Let’s not confuse the public perception of greed vs. wealth. Big difference in how the public perceives well-being from gluttony. Not every wealthy spender recently ripped off the American tax payer. The public will know the difference.

Max Goldberg
Max Goldberg
15 years ago

I don’t think that we are seeing anti-wealth sentiment. Rather, we are seeing a dialogue about executive pay, with an emphasis on fairness. Americans like things to be fair and executive pay, relevant to worker pay, has grown at a much faster rate. Many Americans want to bring it back into balance, to reestablish some sort of fairness.

Janet Dorenkott
Janet Dorenkott
15 years ago

Of course I think luxury spending will decrease. The stock market is down 44% from last year. People have to “resave” for retirement and college funds.

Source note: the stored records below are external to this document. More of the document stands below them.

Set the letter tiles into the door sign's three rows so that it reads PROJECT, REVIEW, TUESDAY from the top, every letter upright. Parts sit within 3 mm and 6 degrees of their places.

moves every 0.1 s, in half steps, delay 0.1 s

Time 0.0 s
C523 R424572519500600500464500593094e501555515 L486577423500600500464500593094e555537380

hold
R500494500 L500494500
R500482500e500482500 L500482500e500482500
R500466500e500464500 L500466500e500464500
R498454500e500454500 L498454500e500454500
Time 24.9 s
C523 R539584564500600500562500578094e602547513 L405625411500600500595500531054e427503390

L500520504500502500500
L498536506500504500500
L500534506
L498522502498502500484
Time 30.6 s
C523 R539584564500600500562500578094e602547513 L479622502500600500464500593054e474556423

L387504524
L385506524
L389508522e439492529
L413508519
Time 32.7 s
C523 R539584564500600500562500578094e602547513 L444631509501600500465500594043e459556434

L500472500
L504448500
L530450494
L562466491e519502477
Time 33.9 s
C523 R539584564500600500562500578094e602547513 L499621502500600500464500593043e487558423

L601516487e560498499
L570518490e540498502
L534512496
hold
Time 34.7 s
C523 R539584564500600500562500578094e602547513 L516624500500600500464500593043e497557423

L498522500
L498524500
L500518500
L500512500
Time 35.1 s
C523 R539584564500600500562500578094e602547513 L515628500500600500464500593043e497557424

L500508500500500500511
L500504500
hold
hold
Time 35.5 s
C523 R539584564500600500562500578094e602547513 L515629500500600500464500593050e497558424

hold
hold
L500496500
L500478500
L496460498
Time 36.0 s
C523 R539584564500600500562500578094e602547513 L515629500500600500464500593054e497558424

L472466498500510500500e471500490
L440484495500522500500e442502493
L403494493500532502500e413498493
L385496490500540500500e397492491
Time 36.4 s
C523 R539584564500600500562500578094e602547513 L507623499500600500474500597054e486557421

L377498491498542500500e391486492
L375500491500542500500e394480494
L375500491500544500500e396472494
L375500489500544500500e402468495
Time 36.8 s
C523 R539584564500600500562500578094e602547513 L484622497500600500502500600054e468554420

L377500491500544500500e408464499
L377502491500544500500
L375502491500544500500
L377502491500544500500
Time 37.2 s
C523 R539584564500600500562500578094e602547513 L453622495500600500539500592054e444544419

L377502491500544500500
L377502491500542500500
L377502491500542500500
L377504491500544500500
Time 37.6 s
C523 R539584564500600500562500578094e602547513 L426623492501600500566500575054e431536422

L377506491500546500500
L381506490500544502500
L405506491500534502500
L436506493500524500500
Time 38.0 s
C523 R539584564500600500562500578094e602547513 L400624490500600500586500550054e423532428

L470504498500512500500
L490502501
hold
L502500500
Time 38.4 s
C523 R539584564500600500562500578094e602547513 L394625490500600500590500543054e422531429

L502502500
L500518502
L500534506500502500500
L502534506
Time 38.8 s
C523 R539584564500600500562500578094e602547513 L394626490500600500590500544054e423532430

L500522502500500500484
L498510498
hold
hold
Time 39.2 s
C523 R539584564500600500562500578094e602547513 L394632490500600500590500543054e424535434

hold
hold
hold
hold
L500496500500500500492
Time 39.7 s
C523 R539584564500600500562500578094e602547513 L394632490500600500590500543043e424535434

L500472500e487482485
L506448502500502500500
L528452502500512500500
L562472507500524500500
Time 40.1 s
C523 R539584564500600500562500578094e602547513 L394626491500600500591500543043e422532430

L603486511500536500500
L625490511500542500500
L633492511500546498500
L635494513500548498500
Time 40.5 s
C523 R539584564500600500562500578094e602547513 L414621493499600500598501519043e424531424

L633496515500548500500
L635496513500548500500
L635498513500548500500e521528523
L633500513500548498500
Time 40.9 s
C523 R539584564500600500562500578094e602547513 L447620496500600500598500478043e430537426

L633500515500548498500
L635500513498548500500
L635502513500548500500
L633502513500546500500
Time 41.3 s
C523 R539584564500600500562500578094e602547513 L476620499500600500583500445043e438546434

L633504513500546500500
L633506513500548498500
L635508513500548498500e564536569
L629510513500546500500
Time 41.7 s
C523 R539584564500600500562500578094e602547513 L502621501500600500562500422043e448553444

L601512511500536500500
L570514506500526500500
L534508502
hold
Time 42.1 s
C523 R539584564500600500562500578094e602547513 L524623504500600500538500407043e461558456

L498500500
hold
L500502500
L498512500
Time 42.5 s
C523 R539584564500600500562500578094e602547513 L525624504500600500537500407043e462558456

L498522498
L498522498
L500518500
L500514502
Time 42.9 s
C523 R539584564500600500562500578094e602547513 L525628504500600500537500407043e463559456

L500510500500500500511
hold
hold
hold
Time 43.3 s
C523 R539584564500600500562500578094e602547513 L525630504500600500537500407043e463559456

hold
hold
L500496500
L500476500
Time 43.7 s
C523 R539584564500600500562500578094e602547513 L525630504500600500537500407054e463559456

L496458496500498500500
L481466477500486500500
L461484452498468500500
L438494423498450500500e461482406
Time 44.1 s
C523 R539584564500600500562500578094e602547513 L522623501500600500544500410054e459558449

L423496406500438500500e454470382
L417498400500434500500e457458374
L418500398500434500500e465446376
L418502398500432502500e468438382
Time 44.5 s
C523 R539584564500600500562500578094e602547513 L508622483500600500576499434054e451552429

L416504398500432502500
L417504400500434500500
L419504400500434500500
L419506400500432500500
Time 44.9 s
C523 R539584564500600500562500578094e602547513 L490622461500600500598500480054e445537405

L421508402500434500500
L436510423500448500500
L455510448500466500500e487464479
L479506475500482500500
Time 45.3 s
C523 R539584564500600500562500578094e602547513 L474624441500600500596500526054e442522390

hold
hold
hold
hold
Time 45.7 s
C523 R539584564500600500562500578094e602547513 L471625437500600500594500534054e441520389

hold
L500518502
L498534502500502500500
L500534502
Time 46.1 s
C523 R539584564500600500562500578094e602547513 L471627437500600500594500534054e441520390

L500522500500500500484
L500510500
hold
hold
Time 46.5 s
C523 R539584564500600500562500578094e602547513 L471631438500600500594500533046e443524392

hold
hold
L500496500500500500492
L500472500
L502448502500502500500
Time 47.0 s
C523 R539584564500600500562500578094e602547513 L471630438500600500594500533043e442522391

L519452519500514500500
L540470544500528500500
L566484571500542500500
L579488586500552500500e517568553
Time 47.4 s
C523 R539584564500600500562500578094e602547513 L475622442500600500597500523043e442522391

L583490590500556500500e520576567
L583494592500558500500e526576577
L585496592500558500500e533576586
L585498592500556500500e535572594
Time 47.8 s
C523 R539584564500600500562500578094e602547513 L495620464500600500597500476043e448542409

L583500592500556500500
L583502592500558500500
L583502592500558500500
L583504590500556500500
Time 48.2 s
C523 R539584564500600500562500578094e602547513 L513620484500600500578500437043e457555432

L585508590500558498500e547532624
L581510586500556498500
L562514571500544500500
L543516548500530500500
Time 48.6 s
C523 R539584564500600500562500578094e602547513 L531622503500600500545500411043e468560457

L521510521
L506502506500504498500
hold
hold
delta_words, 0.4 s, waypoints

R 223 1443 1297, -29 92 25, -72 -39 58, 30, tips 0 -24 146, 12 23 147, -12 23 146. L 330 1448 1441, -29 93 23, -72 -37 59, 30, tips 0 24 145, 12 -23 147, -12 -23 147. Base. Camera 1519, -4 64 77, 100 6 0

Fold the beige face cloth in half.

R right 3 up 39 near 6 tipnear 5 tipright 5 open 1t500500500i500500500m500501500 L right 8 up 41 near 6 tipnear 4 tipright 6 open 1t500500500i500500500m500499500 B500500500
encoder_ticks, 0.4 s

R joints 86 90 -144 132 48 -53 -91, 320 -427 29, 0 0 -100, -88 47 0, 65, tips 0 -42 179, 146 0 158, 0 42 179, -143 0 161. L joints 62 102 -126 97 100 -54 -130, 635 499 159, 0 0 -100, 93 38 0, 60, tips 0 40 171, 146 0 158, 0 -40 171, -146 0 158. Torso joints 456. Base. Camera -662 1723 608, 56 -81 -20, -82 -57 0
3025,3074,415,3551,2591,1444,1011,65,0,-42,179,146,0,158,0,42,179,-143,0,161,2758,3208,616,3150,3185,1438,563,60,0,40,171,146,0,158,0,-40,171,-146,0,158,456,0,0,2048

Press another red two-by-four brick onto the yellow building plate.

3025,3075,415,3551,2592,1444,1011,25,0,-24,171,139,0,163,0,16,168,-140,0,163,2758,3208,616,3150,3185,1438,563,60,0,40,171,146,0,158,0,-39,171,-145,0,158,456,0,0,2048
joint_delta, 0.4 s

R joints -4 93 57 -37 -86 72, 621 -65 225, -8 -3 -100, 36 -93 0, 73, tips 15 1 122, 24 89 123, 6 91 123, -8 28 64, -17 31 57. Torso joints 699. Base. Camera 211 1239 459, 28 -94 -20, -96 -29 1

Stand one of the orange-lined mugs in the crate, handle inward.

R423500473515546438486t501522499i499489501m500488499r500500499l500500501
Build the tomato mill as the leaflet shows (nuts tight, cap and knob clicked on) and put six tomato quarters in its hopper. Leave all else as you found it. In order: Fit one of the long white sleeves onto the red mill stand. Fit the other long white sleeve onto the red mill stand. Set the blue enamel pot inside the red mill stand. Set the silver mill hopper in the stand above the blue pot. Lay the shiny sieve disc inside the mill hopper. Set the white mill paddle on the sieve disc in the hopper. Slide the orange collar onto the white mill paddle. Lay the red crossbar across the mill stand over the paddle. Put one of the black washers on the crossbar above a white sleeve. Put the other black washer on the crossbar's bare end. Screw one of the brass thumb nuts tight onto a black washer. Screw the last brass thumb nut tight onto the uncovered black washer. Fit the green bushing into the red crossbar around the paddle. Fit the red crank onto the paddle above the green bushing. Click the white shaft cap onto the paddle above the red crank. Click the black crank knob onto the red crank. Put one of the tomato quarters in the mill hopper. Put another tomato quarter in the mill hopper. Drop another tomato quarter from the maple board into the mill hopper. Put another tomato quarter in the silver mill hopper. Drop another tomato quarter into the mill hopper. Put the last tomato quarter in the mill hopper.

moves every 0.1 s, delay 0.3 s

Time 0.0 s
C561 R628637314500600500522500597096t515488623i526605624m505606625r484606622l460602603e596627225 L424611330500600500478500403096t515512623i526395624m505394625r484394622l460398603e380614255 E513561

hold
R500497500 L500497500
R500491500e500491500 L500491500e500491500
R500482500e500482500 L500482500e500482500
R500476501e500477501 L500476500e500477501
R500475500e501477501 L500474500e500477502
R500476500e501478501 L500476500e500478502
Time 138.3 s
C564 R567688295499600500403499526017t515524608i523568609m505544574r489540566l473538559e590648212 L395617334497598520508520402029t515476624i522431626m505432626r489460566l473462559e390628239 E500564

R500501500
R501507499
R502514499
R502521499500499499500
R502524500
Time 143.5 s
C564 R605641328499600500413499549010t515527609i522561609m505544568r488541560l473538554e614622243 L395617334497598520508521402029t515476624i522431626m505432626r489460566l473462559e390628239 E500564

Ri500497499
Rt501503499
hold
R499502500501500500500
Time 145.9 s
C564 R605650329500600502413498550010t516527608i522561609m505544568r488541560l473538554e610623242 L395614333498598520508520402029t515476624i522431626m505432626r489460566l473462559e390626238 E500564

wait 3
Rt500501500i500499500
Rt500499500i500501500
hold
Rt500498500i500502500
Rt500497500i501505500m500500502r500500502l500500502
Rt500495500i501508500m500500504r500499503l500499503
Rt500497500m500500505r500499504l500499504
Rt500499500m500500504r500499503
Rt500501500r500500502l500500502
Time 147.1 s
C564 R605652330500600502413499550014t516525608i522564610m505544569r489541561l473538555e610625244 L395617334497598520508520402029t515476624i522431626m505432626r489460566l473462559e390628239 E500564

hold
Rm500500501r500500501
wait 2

I also think that although people recognize the difference between greed and wealth, there is jealousy and a growing anger toward the top income earners. This is represented by the fact that no one seems to care that certain politicians want to raise taxes on small business owners earning over $250k even though they are the job creators. People don’t want to understand, they are angry at the greed and that sentiment is being spread to anyone in the upper income brackets.